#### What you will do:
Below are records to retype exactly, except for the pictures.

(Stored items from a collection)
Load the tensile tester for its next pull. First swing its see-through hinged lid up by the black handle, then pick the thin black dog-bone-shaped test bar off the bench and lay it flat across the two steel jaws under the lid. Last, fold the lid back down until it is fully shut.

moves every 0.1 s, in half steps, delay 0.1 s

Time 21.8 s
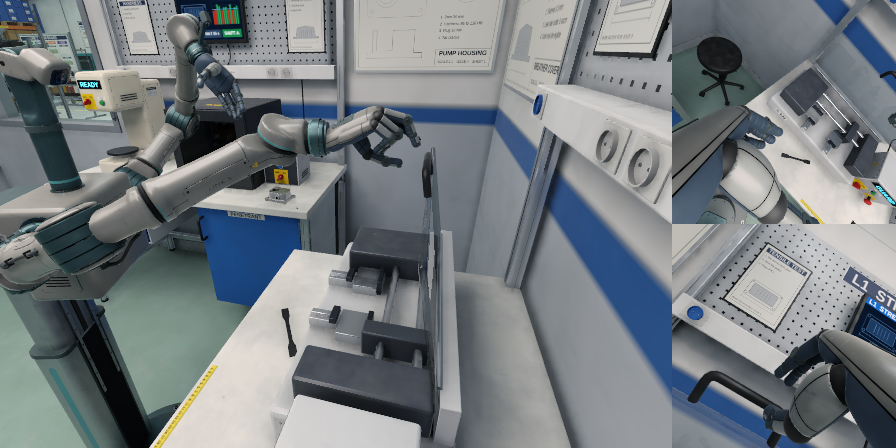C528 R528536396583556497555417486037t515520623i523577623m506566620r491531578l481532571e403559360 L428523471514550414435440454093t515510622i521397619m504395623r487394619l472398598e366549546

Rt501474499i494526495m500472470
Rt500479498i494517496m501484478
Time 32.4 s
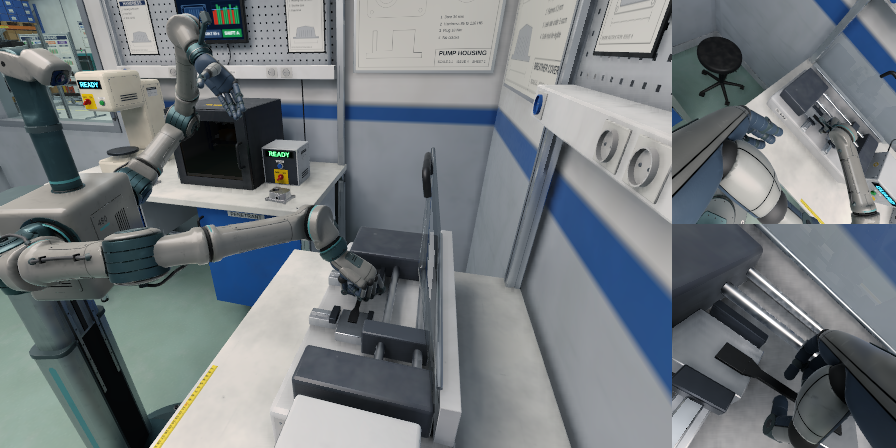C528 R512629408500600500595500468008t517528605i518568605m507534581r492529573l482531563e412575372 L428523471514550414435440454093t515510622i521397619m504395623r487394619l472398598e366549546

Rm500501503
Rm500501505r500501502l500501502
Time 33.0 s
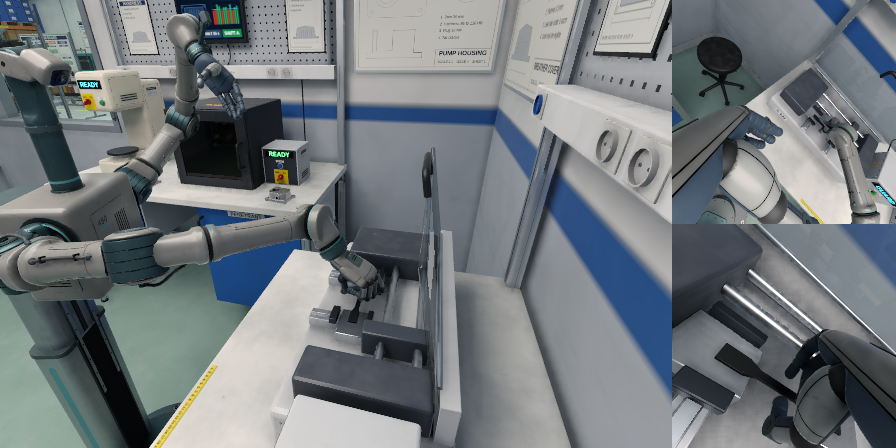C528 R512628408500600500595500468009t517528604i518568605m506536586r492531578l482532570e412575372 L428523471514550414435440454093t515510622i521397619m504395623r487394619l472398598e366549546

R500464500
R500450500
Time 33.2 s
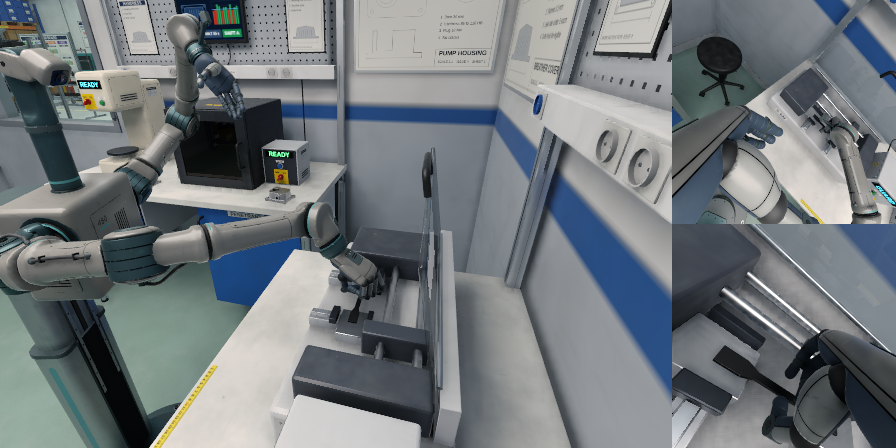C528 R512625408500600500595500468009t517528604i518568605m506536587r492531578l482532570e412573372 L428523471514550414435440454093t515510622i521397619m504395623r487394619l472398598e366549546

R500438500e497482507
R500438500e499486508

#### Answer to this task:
Load the tensile tester for its next pull. First swing its see-through hinged lid up by the black handle, then pick the thin black dog-bone-shaped test bar off the bench and lay it flat across the two steel jaws under the lid. Last, fold the lid back down until it is fully shut.

moves every 0.1 s, in half steps, delay 0.1 s

Time 21.8 s
C528 R528536396583556497555417486037t515520623i523577623m506566620r491531578l481532571e403559360 L428523471514550414435440454093t515510622i521397619m504395623r487394619l472398598e366549546

Rt501474499i494526495m500472470
Rt500479498i494517496m501484478
Time 32.4 s
C528 R512629408500600500595500468008t517528605i518568605m507534581r492529573l482531563e412575372 L428523471514550414435440454093t515510622i521397619m504395623r487394619l472398598e366549546

Rm500501503
Rm500501505r500501502l500501502
Time 33.0 s
C528 R512628408500600500595500468009t517528604i518568605m506536586r492531578l482532570e412575372 L428523471514550414435440454093t515510622i521397619m504395623r487394619l472398598e366549546

R500464500
R500450500
Time 33.2 s
C528 R512625408500600500595500468009t517528604i518568605m506536587r492531578l482532570e412573372 L428523471514550414435440454093t515510622i521397619m504395623r487394619l472398598e366549546

R500438500e497482507
R500438500e499486508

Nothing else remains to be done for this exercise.